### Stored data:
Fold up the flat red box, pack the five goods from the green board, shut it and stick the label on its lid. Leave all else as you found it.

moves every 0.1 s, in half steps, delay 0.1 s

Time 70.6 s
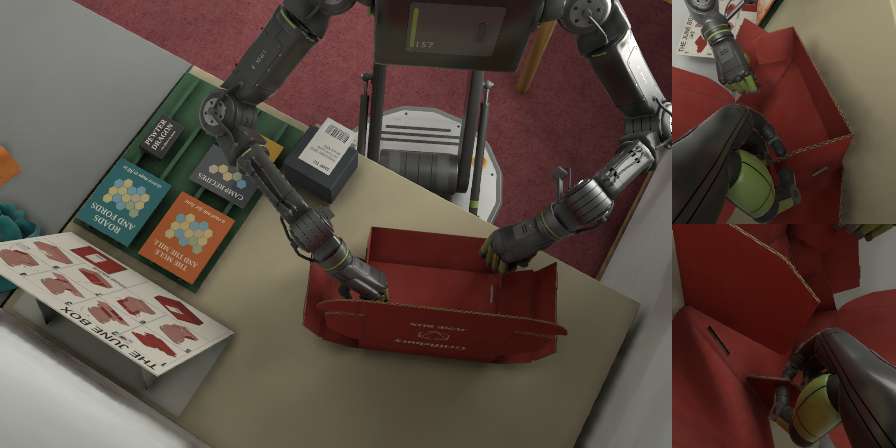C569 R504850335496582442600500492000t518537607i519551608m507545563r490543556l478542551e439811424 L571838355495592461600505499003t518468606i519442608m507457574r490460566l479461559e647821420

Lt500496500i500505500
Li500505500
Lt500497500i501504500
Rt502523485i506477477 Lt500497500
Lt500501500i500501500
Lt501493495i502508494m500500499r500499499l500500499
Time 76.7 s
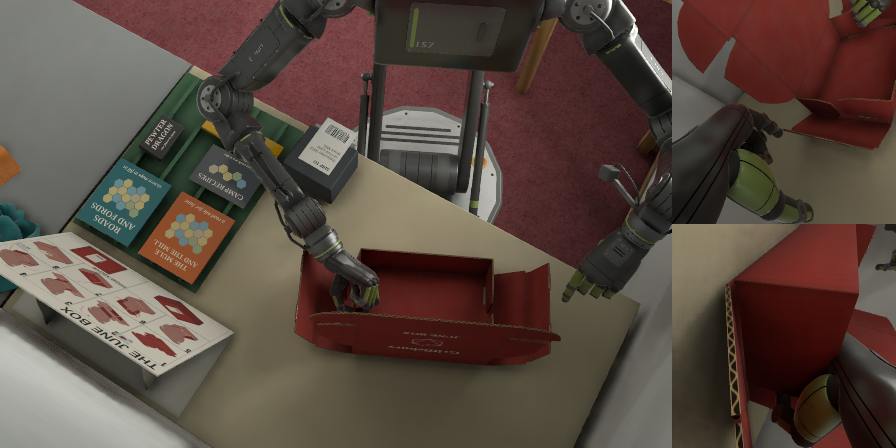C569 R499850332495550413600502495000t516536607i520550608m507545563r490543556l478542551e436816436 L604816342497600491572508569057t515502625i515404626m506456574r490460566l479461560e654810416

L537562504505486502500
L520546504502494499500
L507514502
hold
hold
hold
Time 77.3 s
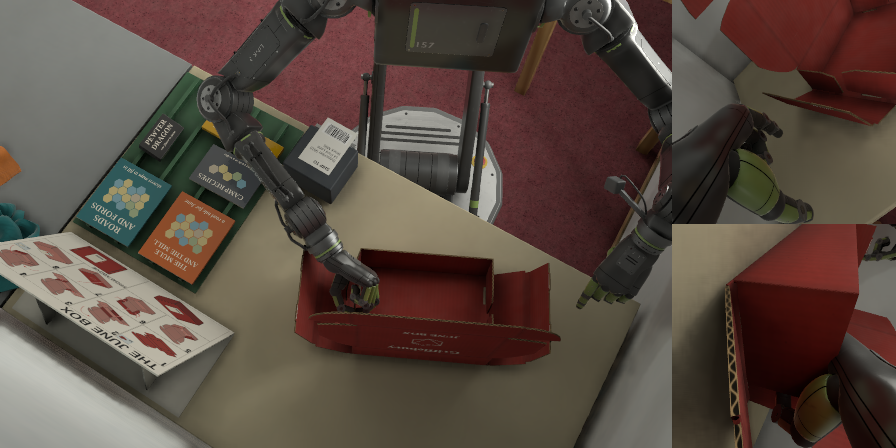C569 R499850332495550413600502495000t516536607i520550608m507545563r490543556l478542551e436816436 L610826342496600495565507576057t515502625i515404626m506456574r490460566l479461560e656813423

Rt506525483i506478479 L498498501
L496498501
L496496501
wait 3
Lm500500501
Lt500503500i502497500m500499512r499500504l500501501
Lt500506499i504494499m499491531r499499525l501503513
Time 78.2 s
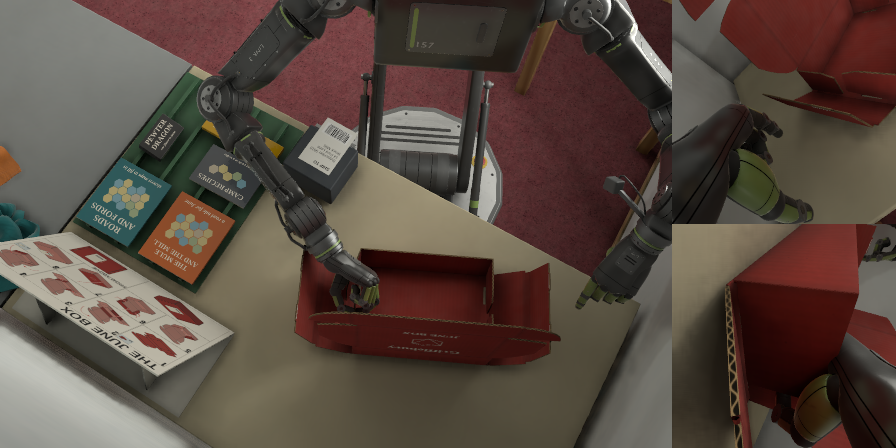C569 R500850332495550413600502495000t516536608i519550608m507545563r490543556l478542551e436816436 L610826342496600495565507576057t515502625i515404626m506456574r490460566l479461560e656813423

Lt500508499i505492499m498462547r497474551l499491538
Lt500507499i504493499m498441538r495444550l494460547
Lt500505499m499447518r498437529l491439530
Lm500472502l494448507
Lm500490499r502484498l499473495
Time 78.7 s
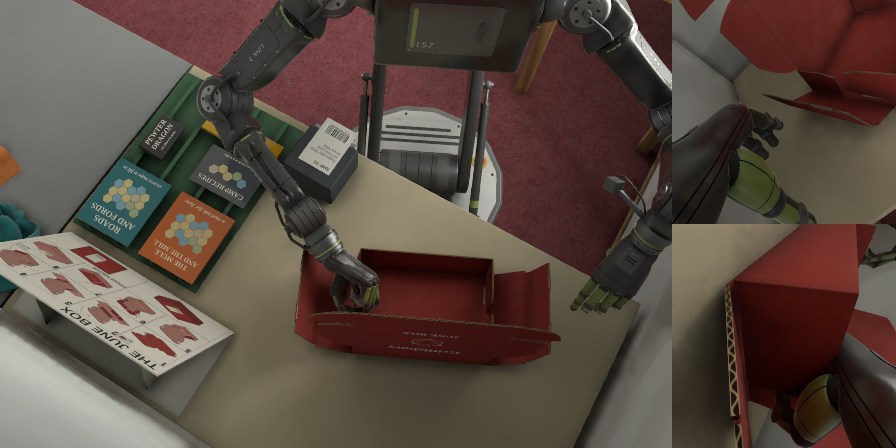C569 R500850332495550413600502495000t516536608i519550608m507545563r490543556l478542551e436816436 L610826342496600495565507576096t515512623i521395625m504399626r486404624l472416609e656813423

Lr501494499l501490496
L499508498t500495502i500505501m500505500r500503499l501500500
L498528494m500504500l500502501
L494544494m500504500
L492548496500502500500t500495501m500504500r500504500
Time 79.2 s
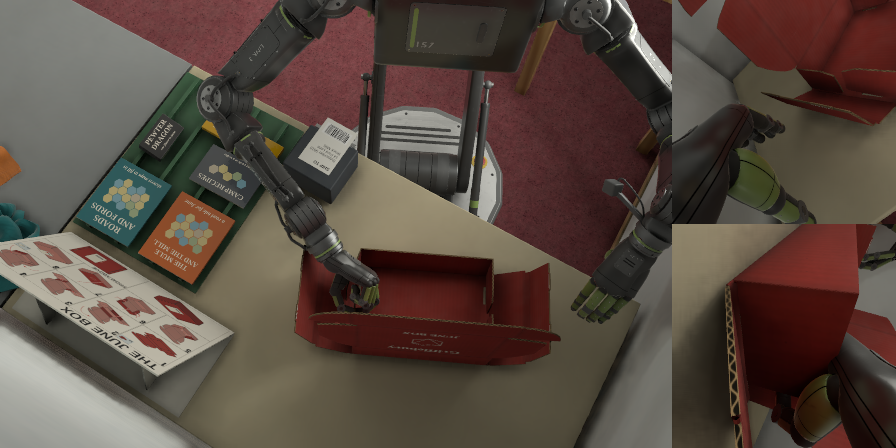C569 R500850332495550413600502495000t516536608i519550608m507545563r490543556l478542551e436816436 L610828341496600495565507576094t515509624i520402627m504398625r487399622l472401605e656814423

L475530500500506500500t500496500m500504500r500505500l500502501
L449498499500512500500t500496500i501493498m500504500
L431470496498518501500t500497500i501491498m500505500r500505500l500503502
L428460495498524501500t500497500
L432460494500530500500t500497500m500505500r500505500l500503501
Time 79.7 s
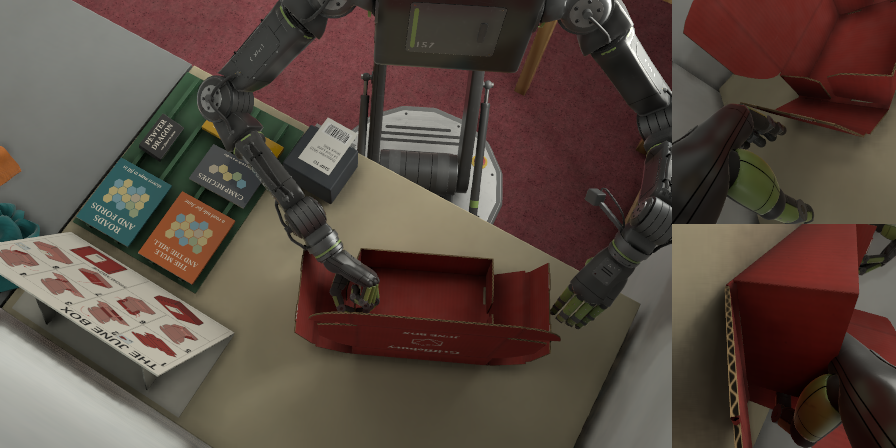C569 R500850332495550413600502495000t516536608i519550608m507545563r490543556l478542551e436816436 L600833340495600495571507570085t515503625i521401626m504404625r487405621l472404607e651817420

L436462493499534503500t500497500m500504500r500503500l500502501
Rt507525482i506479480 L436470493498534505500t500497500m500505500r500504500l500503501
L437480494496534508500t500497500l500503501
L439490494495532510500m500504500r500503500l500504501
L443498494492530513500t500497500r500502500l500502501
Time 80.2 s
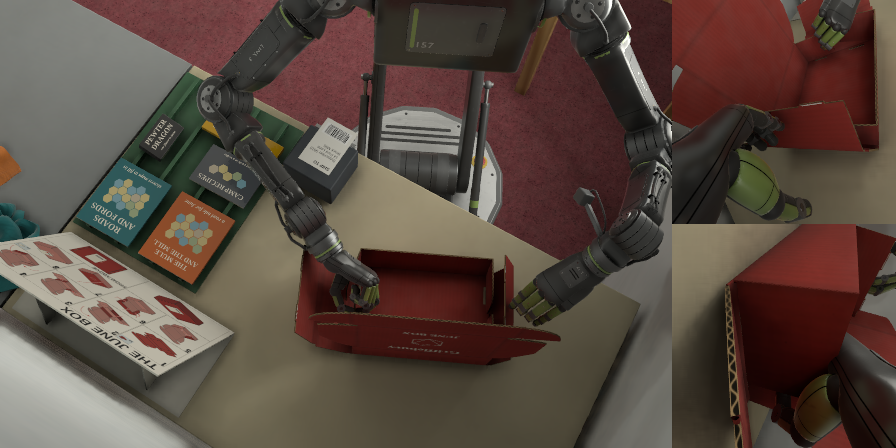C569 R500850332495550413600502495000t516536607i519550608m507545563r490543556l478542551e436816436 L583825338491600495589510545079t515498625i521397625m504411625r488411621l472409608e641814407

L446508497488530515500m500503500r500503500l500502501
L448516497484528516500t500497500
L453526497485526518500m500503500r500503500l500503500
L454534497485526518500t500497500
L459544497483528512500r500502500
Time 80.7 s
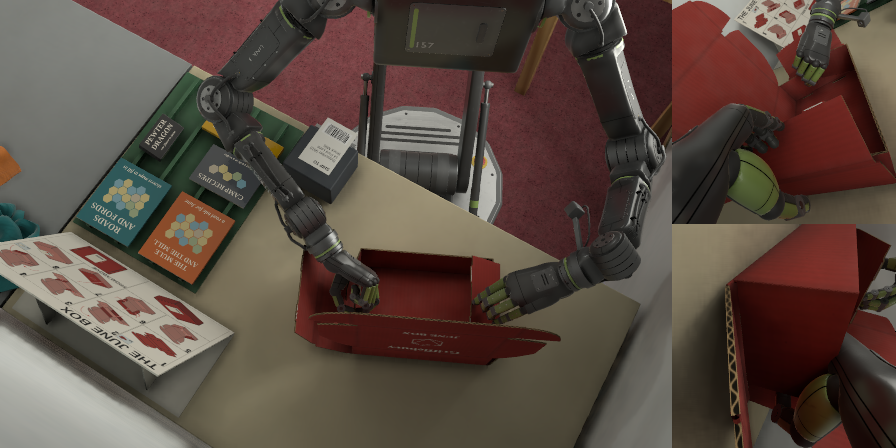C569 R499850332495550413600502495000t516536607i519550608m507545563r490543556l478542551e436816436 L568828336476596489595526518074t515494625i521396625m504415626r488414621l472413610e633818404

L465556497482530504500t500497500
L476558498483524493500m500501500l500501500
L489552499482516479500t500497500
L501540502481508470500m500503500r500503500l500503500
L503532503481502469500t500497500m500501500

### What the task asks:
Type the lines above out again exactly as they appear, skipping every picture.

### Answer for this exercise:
Fold up the flat red box, pack the five goods from the green board, shut it and stick the label on its lid. Leave all else as you found it.

moves every 0.1 s, in half steps, delay 0.1 s

Time 70.6 s
C569 R504850335496582442600500492000t518537607i519551608m507545563r490543556l478542551e439811424 L571838355495592461600505499003t518468606i519442608m507457574r490460566l479461559e647821420

Lt500496500i500505500
Li500505500
Lt500497500i501504500
Rt502523485i506477477 Lt500497500
Lt500501500i500501500
Lt501493495i502508494m500500499r500499499l500500499
Time 76.7 s
C569 R499850332495550413600502495000t516536607i520550608m507545563r490543556l478542551e436816436 L604816342497600491572508569057t515502625i515404626m506456574r490460566l479461560e654810416

L537562504505486502500
L520546504502494499500
L507514502
hold
hold
hold
Time 77.3 s
C569 R499850332495550413600502495000t516536607i520550608m507545563r490543556l478542551e436816436 L610826342496600495565507576057t515502625i515404626m506456574r490460566l479461560e656813423

Rt506525483i506478479 L498498501
L496498501
L496496501
wait 3
Lm500500501
Lt500503500i502497500m500499512r499500504l500501501
Lt500506499i504494499m499491531r499499525l501503513
Time 78.2 s
C569 R500850332495550413600502495000t516536608i519550608m507545563r490543556l478542551e436816436 L610826342496600495565507576057t515502625i515404626m506456574r490460566l479461560e656813423

Lt500508499i505492499m498462547r497474551l499491538
Lt500507499i504493499m498441538r495444550l494460547
Lt500505499m499447518r498437529l491439530
Lm500472502l494448507
Lm500490499r502484498l499473495
Time 78.7 s
C569 R500850332495550413600502495000t516536608i519550608m507545563r490543556l478542551e436816436 L610826342496600495565507576096t515512623i521395625m504399626r486404624l472416609e656813423

Lr501494499l501490496
L499508498t500495502i500505501m500505500r500503499l501500500
L498528494m500504500l500502501
L494544494m500504500
L492548496500502500500t500495501m500504500r500504500
Time 79.2 s
C569 R500850332495550413600502495000t516536608i519550608m507545563r490543556l478542551e436816436 L610828341496600495565507576094t515509624i520402627m504398625r487399622l472401605e656814423

L475530500500506500500t500496500m500504500r500505500l500502501
L449498499500512500500t500496500i501493498m500504500
L431470496498518501500t500497500i501491498m500505500r500505500l500503502
L428460495498524501500t500497500
L432460494500530500500t500497500m500505500r500505500l500503501
Time 79.7 s
C569 R500850332495550413600502495000t516536608i519550608m507545563r490543556l478542551e436816436 L600833340495600495571507570085t515503625i521401626m504404625r487405621l472404607e651817420

L436462493499534503500t500497500m500504500r500503500l500502501
Rt507525482i506479480 L436470493498534505500t500497500m500505500r500504500l500503501
L437480494496534508500t500497500l500503501
L439490494495532510500m500504500r500503500l500504501
L443498494492530513500t500497500r500502500l500502501
Time 80.2 s
C569 R500850332495550413600502495000t516536607i519550608m507545563r490543556l478542551e436816436 L583825338491600495589510545079t515498625i521397625m504411625r488411621l472409608e641814407

L446508497488530515500m500503500r500503500l500502501
L448516497484528516500t500497500
L453526497485526518500m500503500r500503500l500503500
L454534497485526518500t500497500
L459544497483528512500r500502500
Time 80.7 s
C569 R499850332495550413600502495000t516536607i519550608m507545563r490543556l478542551e436816436 L568828336476596489595526518074t515494625i521396625m504415626r488414621l472413610e633818404

L465556497482530504500t500497500
L476558498483524493500m500501500l500501500
L489552499482516479500t500497500
L501540502481508470500m500503500r500503500l500503500
L503532503481502469500t500497500m500501500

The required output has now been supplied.